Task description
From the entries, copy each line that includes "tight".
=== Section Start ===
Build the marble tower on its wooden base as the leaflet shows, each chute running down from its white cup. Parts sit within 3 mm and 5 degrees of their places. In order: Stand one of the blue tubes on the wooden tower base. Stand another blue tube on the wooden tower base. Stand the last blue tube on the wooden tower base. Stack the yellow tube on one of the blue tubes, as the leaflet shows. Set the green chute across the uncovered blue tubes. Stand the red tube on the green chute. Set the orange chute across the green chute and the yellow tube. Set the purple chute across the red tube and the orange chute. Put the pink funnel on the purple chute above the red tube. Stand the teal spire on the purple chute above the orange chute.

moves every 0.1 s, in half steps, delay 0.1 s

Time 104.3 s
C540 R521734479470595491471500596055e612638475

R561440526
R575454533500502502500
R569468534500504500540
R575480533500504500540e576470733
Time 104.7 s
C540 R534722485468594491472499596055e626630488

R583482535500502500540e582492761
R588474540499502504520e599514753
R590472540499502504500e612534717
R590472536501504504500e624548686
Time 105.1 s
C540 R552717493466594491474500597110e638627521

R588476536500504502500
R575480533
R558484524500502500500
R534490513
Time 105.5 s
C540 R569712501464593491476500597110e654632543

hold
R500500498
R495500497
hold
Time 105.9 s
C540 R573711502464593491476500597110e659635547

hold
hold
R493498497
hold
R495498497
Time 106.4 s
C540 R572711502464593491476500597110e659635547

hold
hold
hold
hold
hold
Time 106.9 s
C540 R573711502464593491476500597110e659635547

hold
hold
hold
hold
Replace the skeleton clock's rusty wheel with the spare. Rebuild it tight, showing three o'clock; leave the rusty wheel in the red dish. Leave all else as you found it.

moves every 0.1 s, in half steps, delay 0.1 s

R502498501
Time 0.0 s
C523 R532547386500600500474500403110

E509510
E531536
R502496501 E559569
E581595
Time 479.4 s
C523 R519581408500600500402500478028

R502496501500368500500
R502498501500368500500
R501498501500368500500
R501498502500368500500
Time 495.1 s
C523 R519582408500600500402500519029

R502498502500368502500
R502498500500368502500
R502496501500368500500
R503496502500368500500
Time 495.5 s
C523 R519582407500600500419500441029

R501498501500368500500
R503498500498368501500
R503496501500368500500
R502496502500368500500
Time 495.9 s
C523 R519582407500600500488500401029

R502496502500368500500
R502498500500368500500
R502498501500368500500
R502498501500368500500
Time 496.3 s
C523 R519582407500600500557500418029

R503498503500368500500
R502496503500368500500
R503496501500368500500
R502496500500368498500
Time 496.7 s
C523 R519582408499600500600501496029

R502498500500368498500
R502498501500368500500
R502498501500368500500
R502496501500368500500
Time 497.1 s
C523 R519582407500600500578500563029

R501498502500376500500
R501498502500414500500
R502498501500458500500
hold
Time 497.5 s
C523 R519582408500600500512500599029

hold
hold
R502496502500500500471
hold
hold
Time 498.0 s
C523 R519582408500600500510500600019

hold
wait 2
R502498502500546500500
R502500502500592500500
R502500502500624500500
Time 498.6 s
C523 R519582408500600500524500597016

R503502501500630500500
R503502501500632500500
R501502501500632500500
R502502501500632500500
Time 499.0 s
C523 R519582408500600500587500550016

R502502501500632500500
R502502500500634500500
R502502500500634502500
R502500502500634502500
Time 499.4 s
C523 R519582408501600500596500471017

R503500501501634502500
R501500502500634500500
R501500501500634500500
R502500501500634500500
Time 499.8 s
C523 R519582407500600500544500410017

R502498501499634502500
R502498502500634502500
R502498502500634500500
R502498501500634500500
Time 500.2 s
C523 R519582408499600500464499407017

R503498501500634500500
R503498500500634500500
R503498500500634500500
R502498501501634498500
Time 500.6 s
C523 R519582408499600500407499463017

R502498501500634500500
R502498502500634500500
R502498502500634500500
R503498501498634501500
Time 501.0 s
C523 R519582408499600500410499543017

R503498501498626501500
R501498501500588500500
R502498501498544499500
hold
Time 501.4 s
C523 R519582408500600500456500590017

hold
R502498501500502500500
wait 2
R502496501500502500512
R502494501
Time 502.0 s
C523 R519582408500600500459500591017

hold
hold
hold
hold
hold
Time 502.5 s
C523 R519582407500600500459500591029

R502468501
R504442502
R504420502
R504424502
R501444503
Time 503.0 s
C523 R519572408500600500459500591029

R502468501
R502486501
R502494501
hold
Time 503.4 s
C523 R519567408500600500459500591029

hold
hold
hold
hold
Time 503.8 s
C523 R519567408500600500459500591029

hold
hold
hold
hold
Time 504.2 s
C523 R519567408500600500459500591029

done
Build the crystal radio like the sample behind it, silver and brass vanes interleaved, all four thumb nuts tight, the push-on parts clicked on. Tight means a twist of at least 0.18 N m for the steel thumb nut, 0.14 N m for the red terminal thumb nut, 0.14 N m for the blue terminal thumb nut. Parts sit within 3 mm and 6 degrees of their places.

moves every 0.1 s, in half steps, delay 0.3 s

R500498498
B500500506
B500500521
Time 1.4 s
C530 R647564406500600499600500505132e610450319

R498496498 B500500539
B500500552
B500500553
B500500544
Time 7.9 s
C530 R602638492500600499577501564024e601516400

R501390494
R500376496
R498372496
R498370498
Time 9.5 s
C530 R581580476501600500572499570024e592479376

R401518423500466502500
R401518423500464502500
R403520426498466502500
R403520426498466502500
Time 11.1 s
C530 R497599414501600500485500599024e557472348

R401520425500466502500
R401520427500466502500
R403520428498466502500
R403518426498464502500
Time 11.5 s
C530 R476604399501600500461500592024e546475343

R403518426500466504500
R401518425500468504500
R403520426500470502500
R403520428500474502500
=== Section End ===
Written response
Replace the skeleton clock's rusty wheel with the spare. Rebuild it tight, showing three o'clock; leave the rusty wheel in the red dish. Leave all else as you found it.
Build the crystal radio like the sample behind it, silver and brass vanes interleaved, all four thumb nuts tight, the push-on parts clicked on. Tight means a twist of at least 0.18 N m for the steel thumb nut, 0.14 N m for the red terminal thumb nut, 0.14 N m for the blue terminal thumb nut. Parts sit within 3 mm and 6 degrees of their places.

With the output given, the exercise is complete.